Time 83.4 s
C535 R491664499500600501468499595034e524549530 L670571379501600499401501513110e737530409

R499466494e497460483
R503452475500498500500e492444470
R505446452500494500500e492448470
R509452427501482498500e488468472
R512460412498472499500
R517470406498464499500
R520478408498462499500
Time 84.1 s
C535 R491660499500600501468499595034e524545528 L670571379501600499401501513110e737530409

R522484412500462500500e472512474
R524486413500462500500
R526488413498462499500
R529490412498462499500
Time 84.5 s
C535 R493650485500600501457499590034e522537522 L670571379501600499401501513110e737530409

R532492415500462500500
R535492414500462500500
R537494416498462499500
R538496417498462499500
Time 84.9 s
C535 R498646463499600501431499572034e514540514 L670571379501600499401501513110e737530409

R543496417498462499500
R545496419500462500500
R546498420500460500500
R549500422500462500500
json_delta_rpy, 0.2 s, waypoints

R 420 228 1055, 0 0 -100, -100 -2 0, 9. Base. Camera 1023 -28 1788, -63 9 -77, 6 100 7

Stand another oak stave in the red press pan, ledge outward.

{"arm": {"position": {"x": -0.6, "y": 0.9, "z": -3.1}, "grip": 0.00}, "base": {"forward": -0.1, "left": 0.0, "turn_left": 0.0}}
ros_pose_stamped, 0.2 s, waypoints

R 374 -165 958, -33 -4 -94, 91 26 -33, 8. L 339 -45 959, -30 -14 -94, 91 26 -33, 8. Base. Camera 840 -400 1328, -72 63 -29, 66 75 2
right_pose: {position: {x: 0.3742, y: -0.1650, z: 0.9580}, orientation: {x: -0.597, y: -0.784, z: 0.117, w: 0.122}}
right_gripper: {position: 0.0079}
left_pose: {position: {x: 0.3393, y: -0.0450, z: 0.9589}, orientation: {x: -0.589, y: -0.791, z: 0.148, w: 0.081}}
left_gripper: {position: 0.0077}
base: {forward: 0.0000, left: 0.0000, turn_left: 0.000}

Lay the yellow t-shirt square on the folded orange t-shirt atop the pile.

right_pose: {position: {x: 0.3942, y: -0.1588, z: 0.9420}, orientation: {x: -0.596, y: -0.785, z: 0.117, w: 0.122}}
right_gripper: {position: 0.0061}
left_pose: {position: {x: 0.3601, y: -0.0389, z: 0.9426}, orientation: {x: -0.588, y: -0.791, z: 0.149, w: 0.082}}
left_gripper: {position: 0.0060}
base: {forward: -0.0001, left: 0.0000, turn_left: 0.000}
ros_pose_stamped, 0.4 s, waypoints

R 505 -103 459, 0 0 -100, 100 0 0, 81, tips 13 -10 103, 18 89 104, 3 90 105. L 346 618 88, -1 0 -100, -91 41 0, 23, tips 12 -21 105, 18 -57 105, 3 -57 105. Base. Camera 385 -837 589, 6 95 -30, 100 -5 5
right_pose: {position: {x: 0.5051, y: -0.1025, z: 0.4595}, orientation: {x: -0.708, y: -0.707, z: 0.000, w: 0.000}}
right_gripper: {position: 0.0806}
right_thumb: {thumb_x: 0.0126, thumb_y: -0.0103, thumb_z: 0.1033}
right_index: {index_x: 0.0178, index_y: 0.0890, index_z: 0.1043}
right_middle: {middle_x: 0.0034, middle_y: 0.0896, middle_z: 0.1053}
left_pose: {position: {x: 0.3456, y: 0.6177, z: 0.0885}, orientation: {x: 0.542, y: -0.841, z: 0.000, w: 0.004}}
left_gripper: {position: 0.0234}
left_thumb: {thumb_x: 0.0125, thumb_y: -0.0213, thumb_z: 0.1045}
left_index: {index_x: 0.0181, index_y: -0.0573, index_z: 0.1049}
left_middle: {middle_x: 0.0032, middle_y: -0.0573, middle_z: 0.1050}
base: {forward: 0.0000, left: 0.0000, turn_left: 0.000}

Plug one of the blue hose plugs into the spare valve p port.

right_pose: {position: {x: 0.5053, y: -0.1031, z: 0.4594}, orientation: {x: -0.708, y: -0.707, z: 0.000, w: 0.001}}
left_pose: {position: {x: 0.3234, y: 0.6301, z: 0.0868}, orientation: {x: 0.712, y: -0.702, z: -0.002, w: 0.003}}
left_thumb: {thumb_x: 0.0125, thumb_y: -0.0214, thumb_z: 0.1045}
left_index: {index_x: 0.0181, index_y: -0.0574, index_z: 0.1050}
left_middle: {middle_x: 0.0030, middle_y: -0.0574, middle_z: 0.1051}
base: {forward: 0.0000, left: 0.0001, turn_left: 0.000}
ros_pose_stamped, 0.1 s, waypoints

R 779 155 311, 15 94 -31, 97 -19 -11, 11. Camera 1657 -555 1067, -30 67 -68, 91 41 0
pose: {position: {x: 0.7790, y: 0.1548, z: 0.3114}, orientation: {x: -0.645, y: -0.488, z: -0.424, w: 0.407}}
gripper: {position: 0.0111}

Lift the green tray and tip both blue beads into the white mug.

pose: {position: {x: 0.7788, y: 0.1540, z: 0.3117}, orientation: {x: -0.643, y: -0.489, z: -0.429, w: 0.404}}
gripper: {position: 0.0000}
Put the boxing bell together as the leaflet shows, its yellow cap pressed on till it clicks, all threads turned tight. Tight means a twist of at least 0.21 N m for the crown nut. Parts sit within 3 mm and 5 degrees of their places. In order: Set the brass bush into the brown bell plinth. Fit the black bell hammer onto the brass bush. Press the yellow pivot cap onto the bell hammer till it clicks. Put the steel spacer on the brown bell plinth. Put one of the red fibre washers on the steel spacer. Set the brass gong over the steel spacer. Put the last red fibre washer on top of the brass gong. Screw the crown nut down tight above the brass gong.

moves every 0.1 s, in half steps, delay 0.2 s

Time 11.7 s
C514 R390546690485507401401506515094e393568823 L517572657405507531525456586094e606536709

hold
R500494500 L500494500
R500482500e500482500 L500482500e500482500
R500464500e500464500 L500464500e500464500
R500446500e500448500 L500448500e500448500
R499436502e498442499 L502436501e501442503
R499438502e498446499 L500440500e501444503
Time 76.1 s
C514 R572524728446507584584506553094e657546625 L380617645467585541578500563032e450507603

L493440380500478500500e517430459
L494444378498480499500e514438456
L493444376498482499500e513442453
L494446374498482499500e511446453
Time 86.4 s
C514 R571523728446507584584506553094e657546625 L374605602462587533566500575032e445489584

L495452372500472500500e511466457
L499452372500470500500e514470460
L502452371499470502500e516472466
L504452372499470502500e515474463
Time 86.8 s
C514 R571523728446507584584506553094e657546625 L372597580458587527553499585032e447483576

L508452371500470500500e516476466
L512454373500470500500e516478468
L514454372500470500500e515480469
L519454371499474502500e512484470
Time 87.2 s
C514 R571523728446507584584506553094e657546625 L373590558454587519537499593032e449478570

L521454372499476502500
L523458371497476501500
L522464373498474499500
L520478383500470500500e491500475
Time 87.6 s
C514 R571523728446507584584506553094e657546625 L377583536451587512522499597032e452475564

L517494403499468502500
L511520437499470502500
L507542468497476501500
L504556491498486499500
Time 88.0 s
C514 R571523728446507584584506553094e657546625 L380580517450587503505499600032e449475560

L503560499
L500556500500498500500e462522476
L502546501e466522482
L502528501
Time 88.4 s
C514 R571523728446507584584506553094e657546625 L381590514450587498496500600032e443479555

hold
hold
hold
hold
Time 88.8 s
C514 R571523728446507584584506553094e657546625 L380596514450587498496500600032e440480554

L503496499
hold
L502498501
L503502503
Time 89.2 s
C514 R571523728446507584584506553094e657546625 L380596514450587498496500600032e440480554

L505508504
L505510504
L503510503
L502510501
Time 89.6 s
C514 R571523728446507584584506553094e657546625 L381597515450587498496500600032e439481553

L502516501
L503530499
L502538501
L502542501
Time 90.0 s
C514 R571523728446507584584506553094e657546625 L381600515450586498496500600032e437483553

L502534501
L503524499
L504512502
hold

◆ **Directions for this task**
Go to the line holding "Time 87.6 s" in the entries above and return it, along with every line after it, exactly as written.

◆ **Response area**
Time 87.6 s
C514 R571523728446507584584506553094e657546625 L377583536451587512522499597032e452475564

L517494403499468502500
L511520437499470502500
L507542468497476501500
L504556491498486499500
Time 88.0 s
C514 R571523728446507584584506553094e657546625 L380580517450587503505499600032e449475560

L503560499
L500556500500498500500e462522476
L502546501e466522482
L502528501
Time 88.4 s
C514 R571523728446507584584506553094e657546625 L381590514450587498496500600032e443479555

hold
hold
hold
hold
Time 88.8 s
C514 R571523728446507584584506553094e657546625 L380596514450587498496500600032e440480554

L503496499
hold
L502498501
L503502503
Time 89.2 s
C514 R571523728446507584584506553094e657546625 L380596514450587498496500600032e440480554

L505508504
L505510504
L503510503
L502510501
Time 89.6 s
C514 R571523728446507584584506553094e657546625 L381597515450587498496500600032e439481553

L502516501
L503530499
L502538501
L502542501
Time 90.0 s
C514 R571523728446507584584506553094e657546625 L381600515450586498496500600032e437483553

L502534501
L503524499
L504512502
hold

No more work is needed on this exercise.